A drilling rig from the Austrian oil and gas group OMV is being seen on their exploratory drilling site near Maustrenk, Austria, on October 9, 2018. REUTERS / Leonhard Foeger / File Photo

The Brent crude futures price, LCOc1, was down 51 cents, or 0.7%, to $ 76.38 per barrel from 0331 GMT. The global benchmark is on the way to a weekly loss of more than 4%.

US crude CLc1 lost 66 cents, or 1%, to 66.68 dollars a barrel. The US benchmark is set for a 3.5% loss this week.

"Bearish sentiment could force a new test of support at $ 70.0 a barrel," Fitch Solutions said in a note on Friday.

The governor of Saudi Arabia, OPEC, said Thursday that the oil market could face an oversupply during the quarter.

"The market in the fourth quarter could evolve into an oversupply situation, as evidenced by the rise in inventories in recent weeks," said Adeeb Al-Aama to Reuters.

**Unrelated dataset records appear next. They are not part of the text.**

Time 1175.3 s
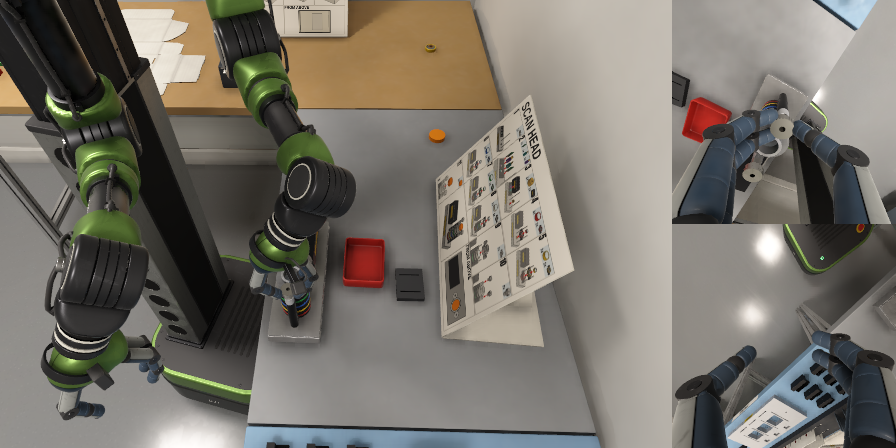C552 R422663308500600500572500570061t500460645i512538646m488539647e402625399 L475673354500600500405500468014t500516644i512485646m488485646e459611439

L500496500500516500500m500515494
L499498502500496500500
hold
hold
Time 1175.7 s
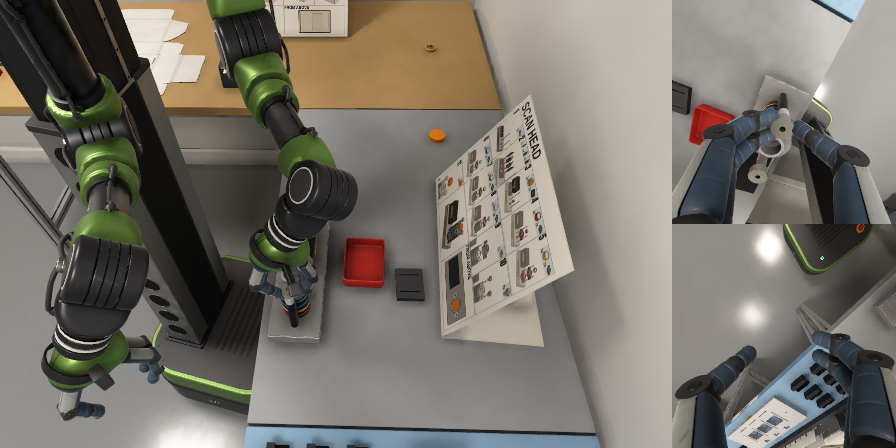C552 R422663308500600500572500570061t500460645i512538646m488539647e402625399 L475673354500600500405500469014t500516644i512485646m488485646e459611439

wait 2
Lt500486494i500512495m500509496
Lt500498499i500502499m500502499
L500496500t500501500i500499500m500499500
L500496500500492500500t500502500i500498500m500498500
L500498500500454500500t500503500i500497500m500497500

Saudi Energy Minister Khalid Al-Falih said an intervention may be needed to reduce oil stocks after increases in recent months.

US stocks of crude oil rose last week for the fifth week in a row, while gasoline and distillate inventories fell, the Energy Information Administration announced this week.

Falling stock markets drove up oil prices this week as Wall Street posted its biggest daily drop since 2011.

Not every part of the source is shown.